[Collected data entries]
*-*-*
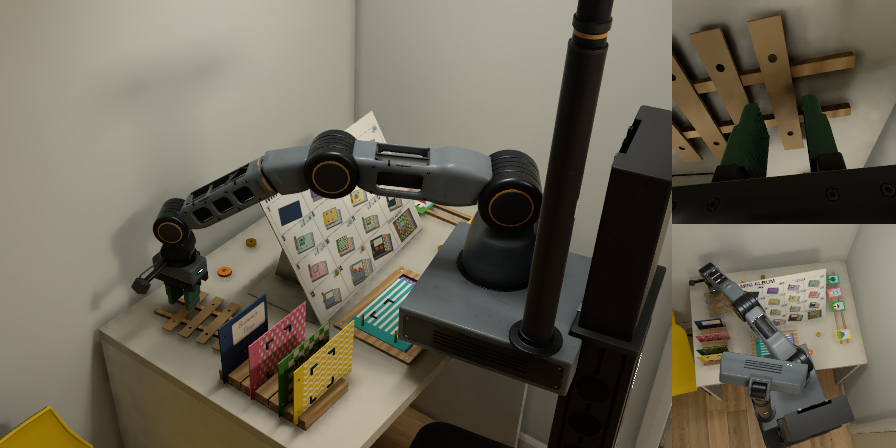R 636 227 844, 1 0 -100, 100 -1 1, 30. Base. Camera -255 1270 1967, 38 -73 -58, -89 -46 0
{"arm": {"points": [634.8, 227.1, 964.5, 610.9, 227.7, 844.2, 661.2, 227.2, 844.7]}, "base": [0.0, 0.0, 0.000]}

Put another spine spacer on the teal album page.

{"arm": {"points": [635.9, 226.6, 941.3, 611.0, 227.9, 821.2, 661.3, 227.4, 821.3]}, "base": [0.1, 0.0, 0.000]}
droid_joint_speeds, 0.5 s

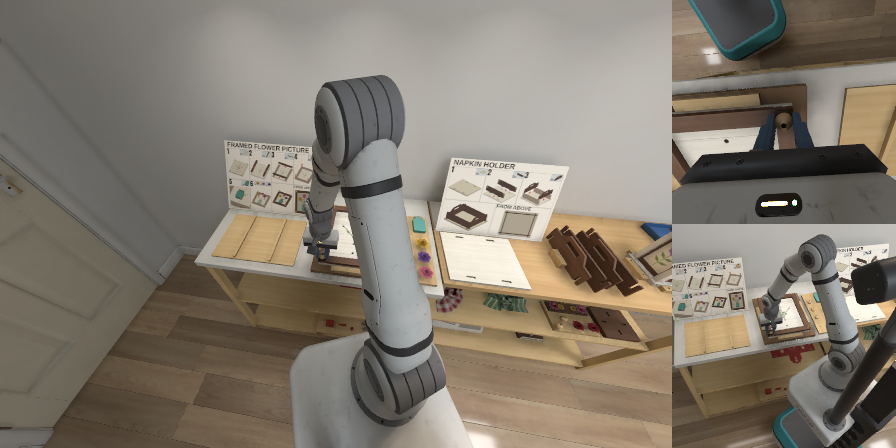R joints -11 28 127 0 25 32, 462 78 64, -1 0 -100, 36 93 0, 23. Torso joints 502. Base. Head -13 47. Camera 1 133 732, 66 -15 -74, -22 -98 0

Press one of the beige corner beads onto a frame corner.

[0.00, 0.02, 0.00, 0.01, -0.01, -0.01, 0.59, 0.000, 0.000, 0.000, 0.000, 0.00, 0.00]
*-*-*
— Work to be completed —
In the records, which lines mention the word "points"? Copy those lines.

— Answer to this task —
{"arm": {"points": [634.8, 227.1, 964.5, 610.9, 227.7, 844.2, 661.2, 227.2, 844.7]}, "base": [0.0, 0.0, 0.000]}
{"arm": {"points": [635.9, 226.6, 941.3, 611.0, 227.9, 821.2, 661.3, 227.4, 821.3]}, "base": [0.1, 0.0, 0.000]}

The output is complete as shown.